There’s a difference between the model used for jags inference and the model used for hs/rkt inference: in jags, dnorm(0,14)
means precision 14 rather than standard deviation 14, so it should be dnorm(0,1/14^2)
instead. But I don’t know if that’s what makes jags accuracy higher. Also I guess it’s not hard to manually check a couple of computed accuracies.

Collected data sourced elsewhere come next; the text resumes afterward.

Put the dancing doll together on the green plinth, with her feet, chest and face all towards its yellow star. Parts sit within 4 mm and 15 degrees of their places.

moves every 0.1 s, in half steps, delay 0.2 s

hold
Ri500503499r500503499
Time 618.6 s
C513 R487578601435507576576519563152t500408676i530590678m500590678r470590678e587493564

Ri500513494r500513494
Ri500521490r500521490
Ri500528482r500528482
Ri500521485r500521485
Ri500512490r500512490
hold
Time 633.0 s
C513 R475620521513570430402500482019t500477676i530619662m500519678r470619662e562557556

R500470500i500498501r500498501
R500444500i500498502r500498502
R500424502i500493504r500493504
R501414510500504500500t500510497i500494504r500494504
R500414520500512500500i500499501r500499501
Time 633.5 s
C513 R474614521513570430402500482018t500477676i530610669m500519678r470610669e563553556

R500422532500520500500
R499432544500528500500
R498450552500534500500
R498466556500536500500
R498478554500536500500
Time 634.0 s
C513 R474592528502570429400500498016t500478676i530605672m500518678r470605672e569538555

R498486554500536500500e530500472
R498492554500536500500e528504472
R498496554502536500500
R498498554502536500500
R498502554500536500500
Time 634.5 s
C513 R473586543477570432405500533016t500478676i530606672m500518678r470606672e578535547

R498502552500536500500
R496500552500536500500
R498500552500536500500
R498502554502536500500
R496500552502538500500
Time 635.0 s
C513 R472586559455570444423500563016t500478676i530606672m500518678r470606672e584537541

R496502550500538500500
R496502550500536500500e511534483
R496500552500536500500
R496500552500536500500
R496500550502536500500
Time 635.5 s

Also, based on the graphs @pravnar produced, I think something is wrong in the hs code and maybe also the rkt code

since accuracy shouldn’t decline over time

I am trying to run naive_bayes without categorical in haskell but its getting killed by my kernel because it is allocating a lot of virtual memory ~/w/hakaru-rktjit > ./test/hs/nb_simpbucket "./test/input/news/words" "./test/input/news/docs" "./test/input/news/topics"
["./test/input/news/words","./test/input/news/docs","./test/input/news/topics"]
"starting main"
fish: “./test/hs/nb_simpbucket "./test…” terminated by signal SIGKILL (Forced quit)
here is the dmesg: [74878.864601] [14839] 1000 14839 268442028 2721615 5333 14 0 0 nb_simpbucket
[74878.864602] Out of memory: Kill process 14839 (nb_simpbucket) score 528 or sacrifice child
[74878.864606] Killed process 14839 (nb_simpbucket) total-vm:1073768112kB, anon-rss:10886456kB, file-rss:4kB, shmem-rss:0kB
Did anyone get any similar error, I was trying to run naivebayes with the full news dataset to compare timings with sham

compiling using O2 ~/w/h/hakaru > stack ghc -- -O2 "../../hakaru-rktjit/hs/nb_simpbucket.hs" -o "../../hakaru-rktjit/test/hs/nb_simpbucket"
[1 of 1] Compiling Main ( ../../hakaru-rktjit/hs/nb_simpbucket.hs, ../../hakaru-rktjit/hs/nb_simpbucket.o )
Linking ../../hakaru-rktjit/test/hs/nb_simpbucket ...

testing with smaller inputs like number of docs 1000 and number of words 200 with 20 topics seems to run fine

@samth Well, accuracy may sometimes decrease because each sampler is trying to generate a stream of classification guesses such that more likely guesses occur more often—but less likely guesses still occur, just proportionately less often.

@rjnw Well it would be nice to have a sequential log of memory allocations, at least showing the size of each allocation.

@ccshan sure, but doesn’t the jags plot look a lot more sensible than the others?

Yes but just a tad more sensible…

@ccshan here is a file with RTS option -S https://gist.github.com/rjnw/e95bf6331cc142ade11bc12ec0b18f55

@rjnw Oh sorry I didn’t notice it was the hs that was using too much memory. I’m having trouble reproducing the problem simply because I don’t have your test
directory. Would you please point me at your nb_simpbucket.hs
?